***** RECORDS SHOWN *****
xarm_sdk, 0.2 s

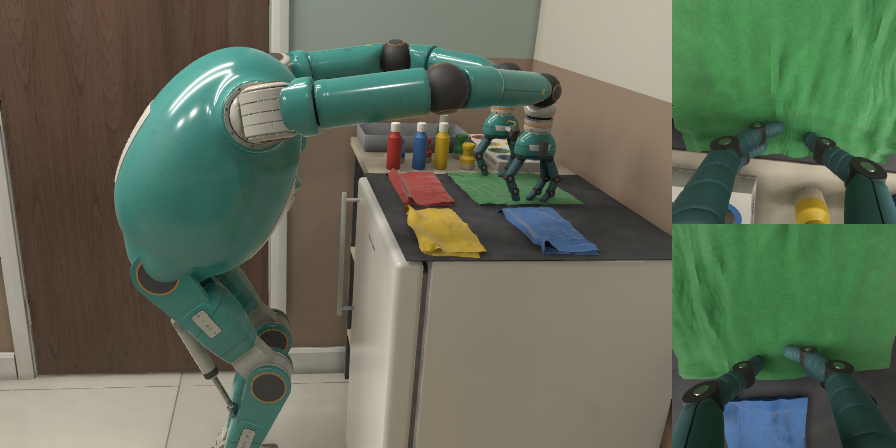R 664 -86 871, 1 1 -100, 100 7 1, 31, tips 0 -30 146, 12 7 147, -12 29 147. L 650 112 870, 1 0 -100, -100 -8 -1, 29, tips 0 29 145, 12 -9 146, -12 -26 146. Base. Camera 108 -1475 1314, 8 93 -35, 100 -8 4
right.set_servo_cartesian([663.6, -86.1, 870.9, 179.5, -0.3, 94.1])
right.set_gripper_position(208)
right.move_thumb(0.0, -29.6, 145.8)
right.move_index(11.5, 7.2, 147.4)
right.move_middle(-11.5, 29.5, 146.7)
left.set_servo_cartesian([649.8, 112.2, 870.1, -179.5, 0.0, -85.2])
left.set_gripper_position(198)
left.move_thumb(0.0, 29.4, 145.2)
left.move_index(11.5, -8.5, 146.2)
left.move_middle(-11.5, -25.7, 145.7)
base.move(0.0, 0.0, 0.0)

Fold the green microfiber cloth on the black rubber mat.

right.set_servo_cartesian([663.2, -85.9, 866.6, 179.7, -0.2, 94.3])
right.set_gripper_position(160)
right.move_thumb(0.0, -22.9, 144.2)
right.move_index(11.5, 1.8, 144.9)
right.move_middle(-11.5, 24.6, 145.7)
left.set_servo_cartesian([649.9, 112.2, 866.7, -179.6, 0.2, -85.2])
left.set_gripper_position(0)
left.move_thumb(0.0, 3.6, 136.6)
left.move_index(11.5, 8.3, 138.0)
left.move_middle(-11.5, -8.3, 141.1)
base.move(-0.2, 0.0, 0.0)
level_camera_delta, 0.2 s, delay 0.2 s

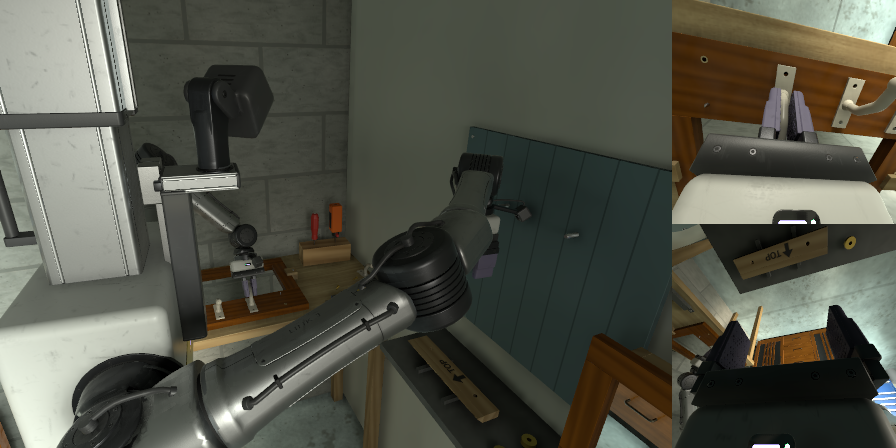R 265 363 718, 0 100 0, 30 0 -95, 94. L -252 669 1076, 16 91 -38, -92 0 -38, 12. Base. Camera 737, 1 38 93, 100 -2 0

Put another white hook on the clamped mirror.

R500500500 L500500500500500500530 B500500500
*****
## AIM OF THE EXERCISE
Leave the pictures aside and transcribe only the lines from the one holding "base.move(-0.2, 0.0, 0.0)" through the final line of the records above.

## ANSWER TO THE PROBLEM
base.move(-0.2, 0.0, 0.0)
level_camera_delta, 0.2 s, delay 0.2 s

R 265 363 718, 0 100 0, 30 0 -95, 94. L -252 669 1076, 16 91 -38, -92 0 -38, 12. Base. Camera 737, 1 38 93, 100 -2 0

Put another white hook on the clamped mirror.

R500500500 L500500500500500500530 B500500500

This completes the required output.